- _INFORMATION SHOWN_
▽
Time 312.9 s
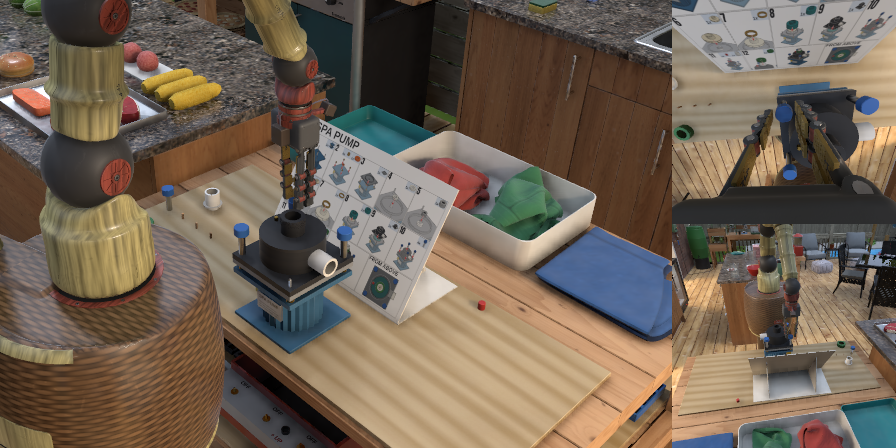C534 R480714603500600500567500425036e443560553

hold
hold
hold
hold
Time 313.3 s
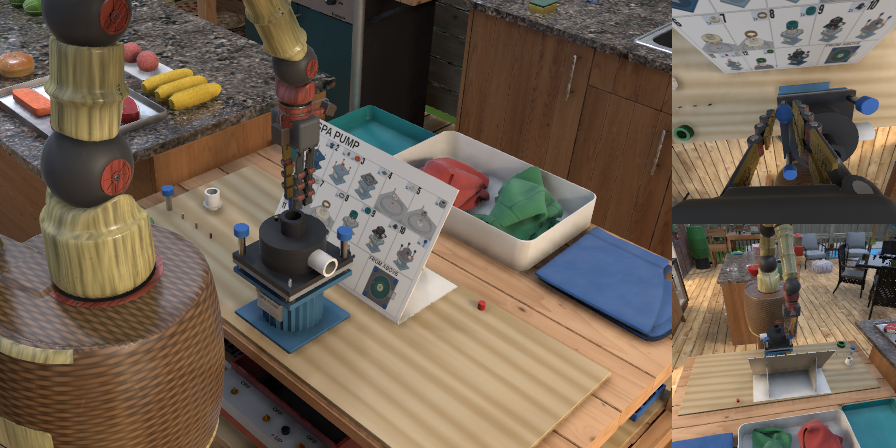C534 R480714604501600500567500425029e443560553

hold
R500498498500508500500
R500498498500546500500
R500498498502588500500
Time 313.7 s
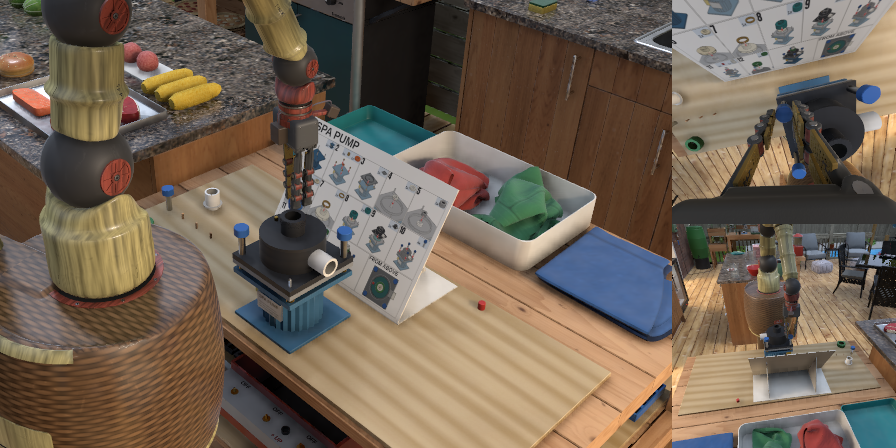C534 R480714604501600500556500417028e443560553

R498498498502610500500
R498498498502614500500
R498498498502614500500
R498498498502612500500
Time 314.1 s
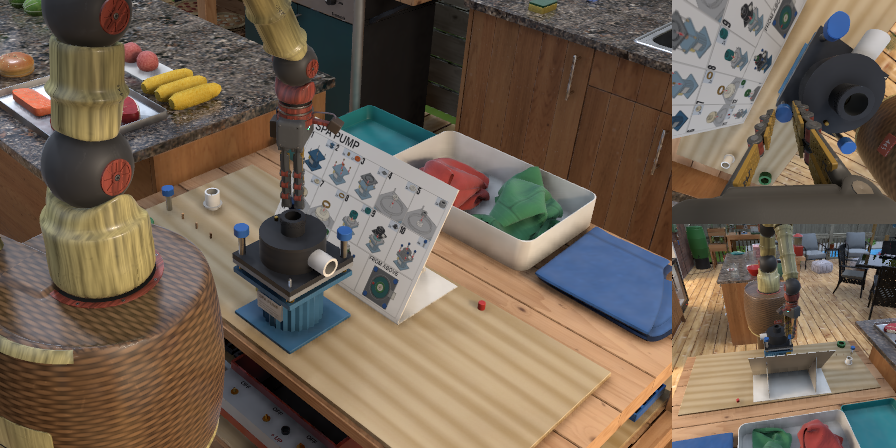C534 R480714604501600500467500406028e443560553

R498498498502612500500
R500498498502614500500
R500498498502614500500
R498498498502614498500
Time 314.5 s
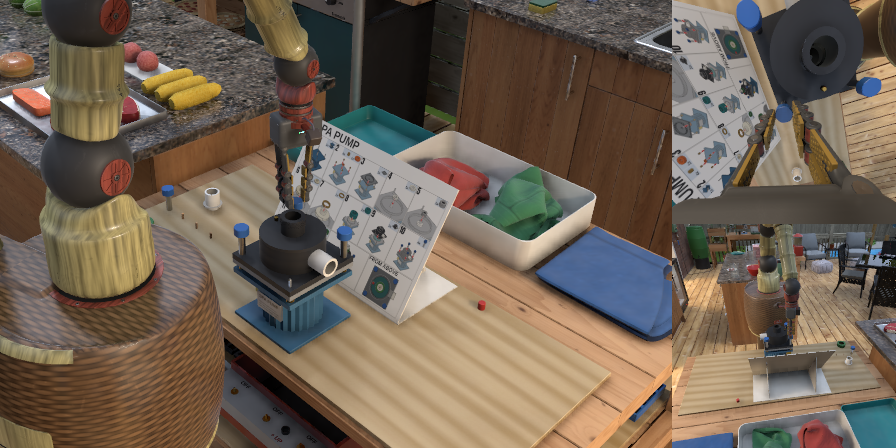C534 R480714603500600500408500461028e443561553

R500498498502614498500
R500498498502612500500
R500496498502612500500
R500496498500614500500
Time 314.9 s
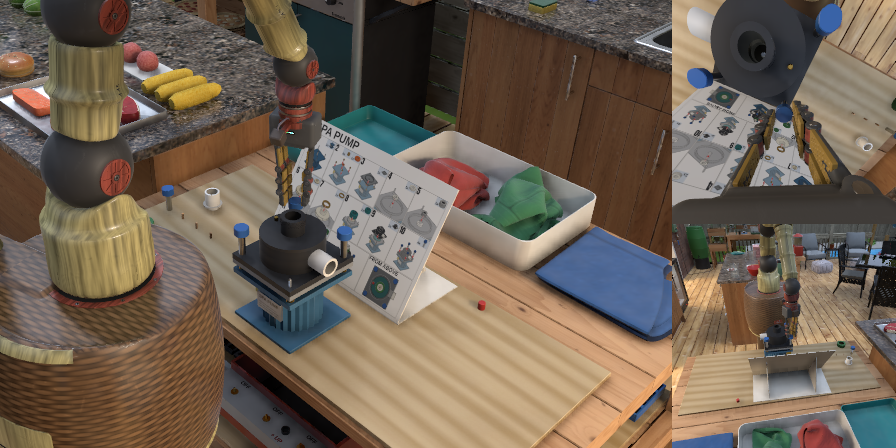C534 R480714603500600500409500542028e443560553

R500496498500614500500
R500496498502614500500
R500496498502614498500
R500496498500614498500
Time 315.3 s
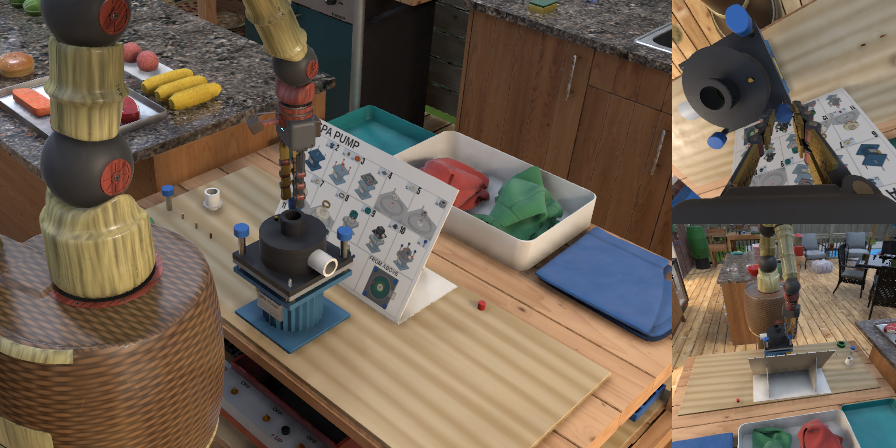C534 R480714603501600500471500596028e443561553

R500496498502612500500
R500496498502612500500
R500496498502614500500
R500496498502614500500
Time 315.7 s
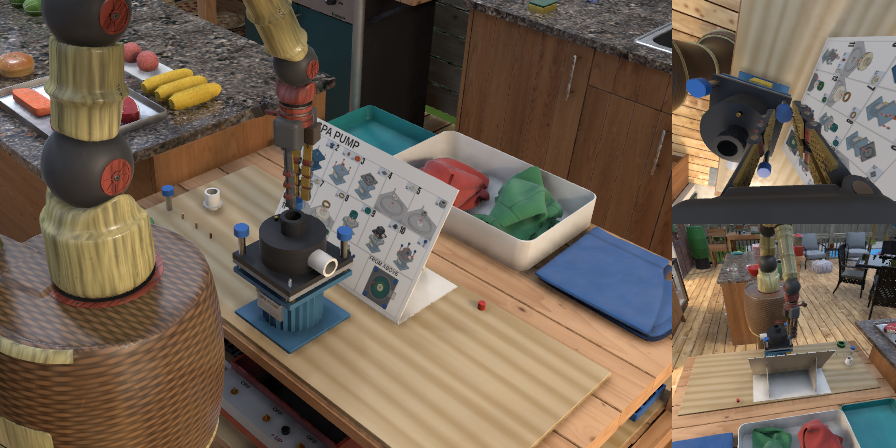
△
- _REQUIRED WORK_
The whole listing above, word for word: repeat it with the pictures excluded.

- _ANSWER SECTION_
Time 312.9 s
C534 R480714603500600500567500425036e443560553

hold
hold
hold
hold
Time 313.3 s
C534 R480714604501600500567500425029e443560553

hold
R500498498500508500500
R500498498500546500500
R500498498502588500500
Time 313.7 s
C534 R480714604501600500556500417028e443560553

R498498498502610500500
R498498498502614500500
R498498498502614500500
R498498498502612500500
Time 314.1 s
C534 R480714604501600500467500406028e443560553

R498498498502612500500
R500498498502614500500
R500498498502614500500
R498498498502614498500
Time 314.5 s
C534 R480714603500600500408500461028e443561553

R500498498502614498500
R500498498502612500500
R500496498502612500500
R500496498500614500500
Time 314.9 s
C534 R480714603500600500409500542028e443560553

R500496498500614500500
R500496498502614500500
R500496498502614498500
R500496498500614498500
Time 315.3 s
C534 R480714603501600500471500596028e443561553

R500496498502612500500
R500496498502612500500
R500496498502614500500
R500496498502614500500
Time 315.7 s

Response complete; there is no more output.